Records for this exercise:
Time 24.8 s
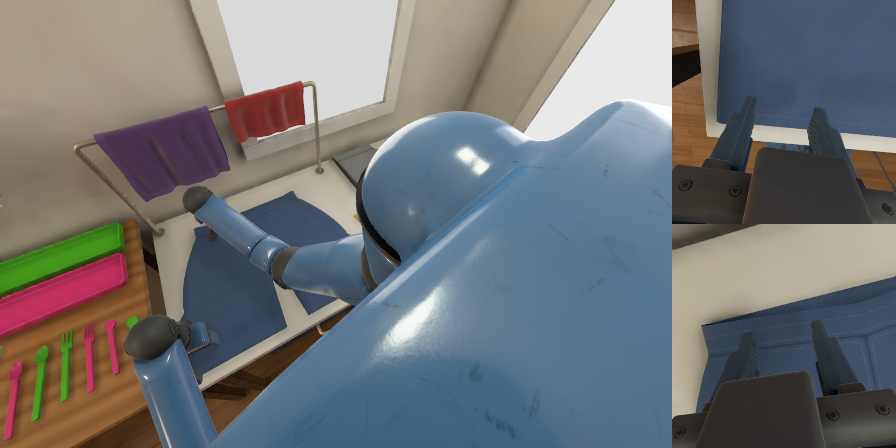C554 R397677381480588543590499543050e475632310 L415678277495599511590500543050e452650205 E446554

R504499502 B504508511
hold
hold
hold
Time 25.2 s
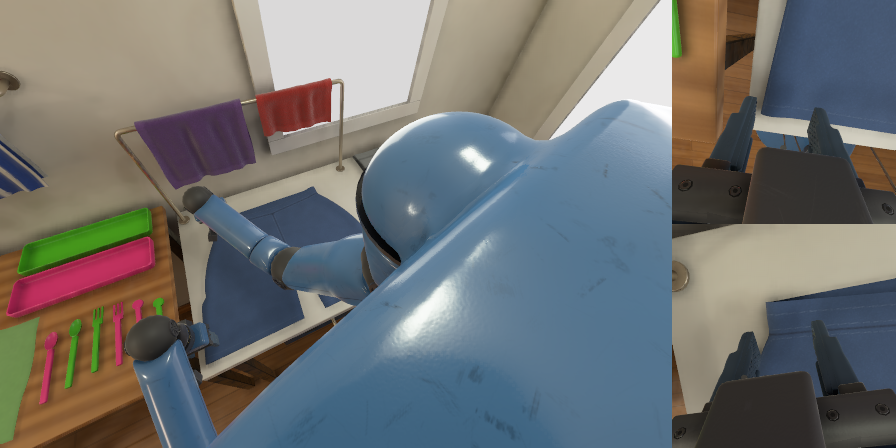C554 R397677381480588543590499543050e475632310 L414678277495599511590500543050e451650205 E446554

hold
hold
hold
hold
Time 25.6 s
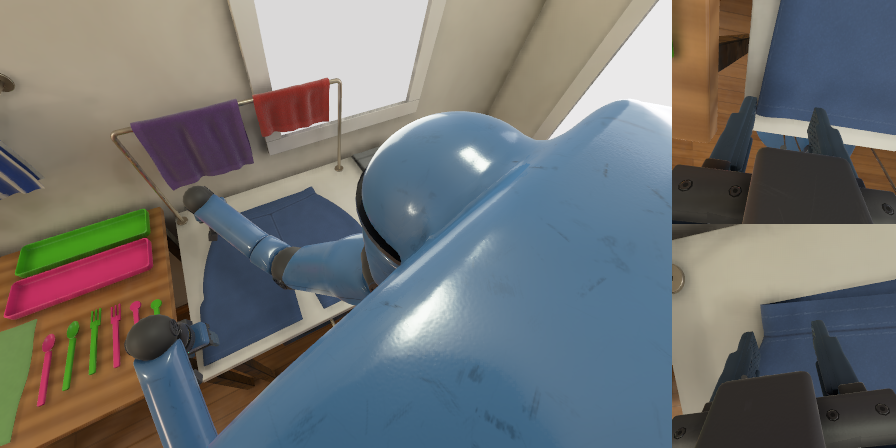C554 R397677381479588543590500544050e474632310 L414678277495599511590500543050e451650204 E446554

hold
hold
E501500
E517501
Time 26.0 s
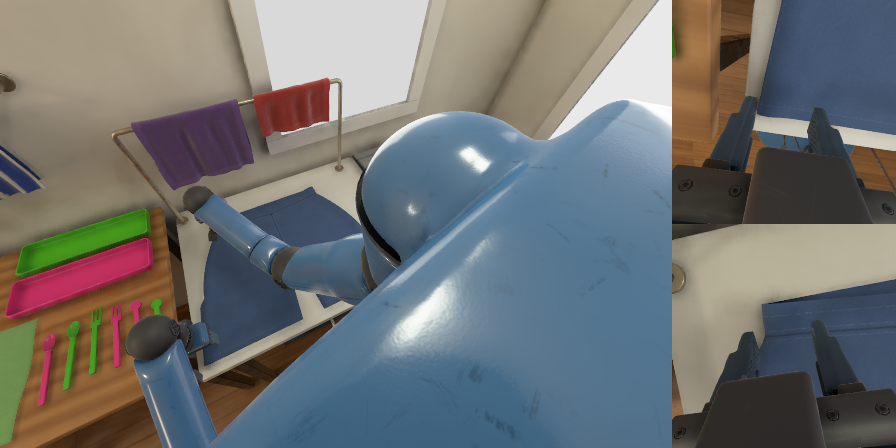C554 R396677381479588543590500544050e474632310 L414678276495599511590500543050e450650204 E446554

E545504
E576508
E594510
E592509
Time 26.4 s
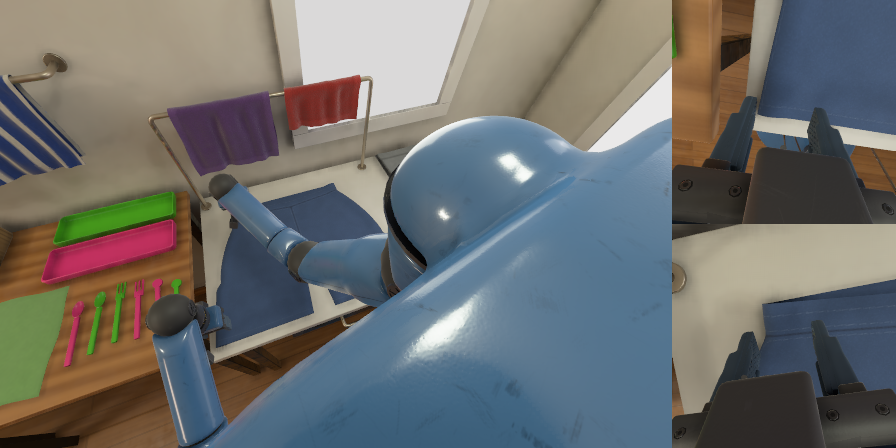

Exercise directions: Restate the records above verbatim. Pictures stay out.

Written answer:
Time 24.8 s
C554 R397677381480588543590499543050e475632310 L415678277495599511590500543050e452650205 E446554

R504499502 B504508511
hold
hold
hold
Time 25.2 s
C554 R397677381480588543590499543050e475632310 L414678277495599511590500543050e451650205 E446554

hold
hold
hold
hold
Time 25.6 s
C554 R397677381479588543590500544050e474632310 L414678277495599511590500543050e451650204 E446554

hold
hold
E501500
E517501
Time 26.0 s
C554 R396677381479588543590500544050e474632310 L414678276495599511590500543050e450650204 E446554

E545504
E576508
E594510
E592509
Time 26.4 s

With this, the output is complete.